/k-mean-clustering

K-means Clustering, an unsupervised machine learning method for detecting clusters among a large dataset.

Primary LanguagePythonMIT LicenseMIT

N-dimensional K-Mean Clustering Algorithms

This code performs an unsupervised machine learning algorithm: K-Mean Clustering.

We support any data with at least 2 dimensions, while visualization is available for 2 dimensional data.

Prerequisite

Tested on Python 3.9, but it should work on any Python with version 3.X.

Numpy: For basic calculation. Matplotlib: For visualization. Seaborn: For color palettes. Scipy: For convex hull calculation.

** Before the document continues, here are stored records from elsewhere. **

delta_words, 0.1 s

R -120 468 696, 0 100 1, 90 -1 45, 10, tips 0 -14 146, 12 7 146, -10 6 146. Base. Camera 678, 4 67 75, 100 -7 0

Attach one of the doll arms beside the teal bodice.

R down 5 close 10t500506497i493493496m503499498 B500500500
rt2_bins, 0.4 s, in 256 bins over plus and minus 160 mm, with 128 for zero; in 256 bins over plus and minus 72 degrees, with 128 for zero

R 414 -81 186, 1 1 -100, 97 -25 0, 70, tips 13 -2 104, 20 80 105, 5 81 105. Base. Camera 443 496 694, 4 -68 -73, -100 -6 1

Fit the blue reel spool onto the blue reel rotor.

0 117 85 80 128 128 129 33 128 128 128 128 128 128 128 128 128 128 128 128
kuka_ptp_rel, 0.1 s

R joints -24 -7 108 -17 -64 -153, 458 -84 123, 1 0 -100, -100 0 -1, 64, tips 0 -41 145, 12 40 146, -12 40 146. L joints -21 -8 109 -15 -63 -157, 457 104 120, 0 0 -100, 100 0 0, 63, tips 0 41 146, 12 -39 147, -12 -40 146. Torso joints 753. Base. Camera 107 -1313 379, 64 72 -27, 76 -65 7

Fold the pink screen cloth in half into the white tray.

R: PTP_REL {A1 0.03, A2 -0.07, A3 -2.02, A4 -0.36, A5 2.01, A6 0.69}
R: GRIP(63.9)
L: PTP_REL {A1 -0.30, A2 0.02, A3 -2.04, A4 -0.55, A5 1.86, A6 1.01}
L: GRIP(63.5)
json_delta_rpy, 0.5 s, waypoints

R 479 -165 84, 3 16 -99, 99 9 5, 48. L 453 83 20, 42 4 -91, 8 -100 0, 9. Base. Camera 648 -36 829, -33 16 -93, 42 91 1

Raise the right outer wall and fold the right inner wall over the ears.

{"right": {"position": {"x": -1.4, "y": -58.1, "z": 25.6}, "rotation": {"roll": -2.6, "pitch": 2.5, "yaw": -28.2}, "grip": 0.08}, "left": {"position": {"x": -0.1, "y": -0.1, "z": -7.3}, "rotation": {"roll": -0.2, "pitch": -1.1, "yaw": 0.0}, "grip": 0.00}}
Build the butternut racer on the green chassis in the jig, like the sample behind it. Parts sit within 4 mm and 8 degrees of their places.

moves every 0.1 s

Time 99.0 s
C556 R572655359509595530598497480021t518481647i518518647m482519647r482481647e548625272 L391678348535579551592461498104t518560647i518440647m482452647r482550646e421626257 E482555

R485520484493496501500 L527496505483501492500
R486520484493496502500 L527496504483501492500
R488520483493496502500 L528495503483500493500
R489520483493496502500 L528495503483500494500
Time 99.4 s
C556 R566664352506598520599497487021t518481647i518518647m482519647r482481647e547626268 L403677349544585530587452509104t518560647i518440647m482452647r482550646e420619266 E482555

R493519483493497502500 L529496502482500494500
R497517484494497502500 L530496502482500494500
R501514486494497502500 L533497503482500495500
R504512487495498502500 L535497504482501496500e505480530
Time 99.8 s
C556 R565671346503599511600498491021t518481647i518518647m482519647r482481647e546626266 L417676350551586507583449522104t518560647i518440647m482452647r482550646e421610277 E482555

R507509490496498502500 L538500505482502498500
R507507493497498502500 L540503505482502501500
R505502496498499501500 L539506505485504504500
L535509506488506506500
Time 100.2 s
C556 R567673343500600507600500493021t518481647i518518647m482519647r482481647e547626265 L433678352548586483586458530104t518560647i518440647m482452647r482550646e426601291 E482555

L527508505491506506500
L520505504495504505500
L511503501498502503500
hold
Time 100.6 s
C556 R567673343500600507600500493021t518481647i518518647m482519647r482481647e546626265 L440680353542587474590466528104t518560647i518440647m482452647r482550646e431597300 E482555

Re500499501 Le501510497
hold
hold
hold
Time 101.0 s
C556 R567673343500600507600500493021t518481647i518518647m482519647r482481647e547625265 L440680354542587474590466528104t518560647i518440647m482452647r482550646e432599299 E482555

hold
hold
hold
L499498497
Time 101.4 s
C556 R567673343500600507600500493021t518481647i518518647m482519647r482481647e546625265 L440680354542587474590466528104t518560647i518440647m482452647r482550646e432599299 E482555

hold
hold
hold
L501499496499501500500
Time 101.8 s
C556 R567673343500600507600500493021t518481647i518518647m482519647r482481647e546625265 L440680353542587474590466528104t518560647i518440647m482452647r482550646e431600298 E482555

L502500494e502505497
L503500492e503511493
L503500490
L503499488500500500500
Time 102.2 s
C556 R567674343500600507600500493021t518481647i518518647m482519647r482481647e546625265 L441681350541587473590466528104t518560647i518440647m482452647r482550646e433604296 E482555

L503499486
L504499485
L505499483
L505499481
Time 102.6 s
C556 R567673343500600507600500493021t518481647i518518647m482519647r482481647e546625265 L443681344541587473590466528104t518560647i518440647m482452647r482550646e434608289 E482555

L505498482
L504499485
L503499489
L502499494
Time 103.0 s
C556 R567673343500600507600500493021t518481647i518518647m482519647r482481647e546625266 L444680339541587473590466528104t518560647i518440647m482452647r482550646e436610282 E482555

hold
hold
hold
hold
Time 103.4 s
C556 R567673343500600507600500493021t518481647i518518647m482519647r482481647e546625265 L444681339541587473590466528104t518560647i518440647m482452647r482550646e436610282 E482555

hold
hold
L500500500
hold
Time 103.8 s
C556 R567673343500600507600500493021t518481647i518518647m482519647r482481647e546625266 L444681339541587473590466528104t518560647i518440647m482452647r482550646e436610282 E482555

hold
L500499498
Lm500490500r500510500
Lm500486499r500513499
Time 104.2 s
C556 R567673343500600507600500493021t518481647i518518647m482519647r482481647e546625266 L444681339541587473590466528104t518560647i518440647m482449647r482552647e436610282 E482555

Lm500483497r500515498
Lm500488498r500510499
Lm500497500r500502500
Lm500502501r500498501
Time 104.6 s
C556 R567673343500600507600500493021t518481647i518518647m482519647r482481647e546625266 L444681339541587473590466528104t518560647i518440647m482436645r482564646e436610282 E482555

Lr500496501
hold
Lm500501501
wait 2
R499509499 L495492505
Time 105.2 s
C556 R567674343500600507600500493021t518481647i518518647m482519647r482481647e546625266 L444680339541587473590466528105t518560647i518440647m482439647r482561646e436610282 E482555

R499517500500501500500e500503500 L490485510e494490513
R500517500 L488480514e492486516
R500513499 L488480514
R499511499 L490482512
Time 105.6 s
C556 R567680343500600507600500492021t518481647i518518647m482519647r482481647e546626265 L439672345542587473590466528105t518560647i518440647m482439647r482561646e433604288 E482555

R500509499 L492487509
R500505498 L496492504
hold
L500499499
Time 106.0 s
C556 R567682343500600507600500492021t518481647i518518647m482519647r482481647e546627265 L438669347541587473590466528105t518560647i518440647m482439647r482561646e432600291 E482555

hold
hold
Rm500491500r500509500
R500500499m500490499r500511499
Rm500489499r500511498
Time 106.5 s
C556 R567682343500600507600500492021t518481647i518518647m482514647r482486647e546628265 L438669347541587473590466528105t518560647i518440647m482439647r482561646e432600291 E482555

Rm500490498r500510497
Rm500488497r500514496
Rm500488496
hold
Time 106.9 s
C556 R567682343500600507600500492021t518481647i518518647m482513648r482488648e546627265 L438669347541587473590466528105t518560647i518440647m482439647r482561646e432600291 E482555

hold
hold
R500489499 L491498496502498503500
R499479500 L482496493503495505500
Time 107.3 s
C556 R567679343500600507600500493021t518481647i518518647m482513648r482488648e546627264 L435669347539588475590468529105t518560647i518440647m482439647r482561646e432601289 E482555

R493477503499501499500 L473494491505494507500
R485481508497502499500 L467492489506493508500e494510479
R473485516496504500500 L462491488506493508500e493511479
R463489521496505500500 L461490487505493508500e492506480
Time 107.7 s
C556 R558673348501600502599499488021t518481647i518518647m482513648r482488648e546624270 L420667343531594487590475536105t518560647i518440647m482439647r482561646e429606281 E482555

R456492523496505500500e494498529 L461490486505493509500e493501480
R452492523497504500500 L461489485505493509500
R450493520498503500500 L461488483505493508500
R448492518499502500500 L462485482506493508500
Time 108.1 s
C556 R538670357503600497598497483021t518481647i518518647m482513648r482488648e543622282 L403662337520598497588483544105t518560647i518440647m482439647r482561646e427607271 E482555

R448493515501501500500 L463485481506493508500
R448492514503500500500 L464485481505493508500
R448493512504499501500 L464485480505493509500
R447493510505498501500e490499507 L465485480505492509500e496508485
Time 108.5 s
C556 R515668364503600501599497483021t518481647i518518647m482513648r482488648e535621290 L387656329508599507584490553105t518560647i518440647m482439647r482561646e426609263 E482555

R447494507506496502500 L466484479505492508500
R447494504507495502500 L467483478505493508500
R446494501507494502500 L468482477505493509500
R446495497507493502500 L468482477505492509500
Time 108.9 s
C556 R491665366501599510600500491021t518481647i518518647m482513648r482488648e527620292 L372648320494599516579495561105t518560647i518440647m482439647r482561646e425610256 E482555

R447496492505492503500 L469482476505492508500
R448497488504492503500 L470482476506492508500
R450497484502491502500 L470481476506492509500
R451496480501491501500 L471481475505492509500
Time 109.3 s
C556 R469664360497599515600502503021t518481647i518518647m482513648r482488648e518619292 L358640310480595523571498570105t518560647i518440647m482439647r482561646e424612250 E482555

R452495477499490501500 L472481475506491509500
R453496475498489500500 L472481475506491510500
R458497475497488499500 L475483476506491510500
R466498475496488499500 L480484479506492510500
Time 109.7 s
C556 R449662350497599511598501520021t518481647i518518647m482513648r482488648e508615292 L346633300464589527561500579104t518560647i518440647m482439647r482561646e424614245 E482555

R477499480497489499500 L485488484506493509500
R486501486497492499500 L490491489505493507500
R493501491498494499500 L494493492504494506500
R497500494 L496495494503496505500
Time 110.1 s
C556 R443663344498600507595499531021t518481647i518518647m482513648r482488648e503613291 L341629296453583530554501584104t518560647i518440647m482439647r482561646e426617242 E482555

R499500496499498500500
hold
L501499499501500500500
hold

How to use it, 2-dimensional data.

Sample 2D and 3D data are provided.

To use 2 dimensional clustering, input your data as an (N,2)-shape numpy array in visual_2d.py. Change the number of clusters K if needed. Then run the script

python visual_2d.py

You will see some visualizations.

Dots are the sample points, and triangles are the centroids for the groups..

Finally, the output will show you a zero-base indexing, indicating the cluster each point belongs to, and a (K,2)-shape numpy array for the centroids.

Here we show the iteration process

Iterations

How to use it, n-dimensional data.

To use data that is at least 3-dimensional, edit the input similarly in calc_nd.py.

Currently there is no visualization for this kind of data, but we will still output the data-cluster relation as a zero-based index, and the list of centroids.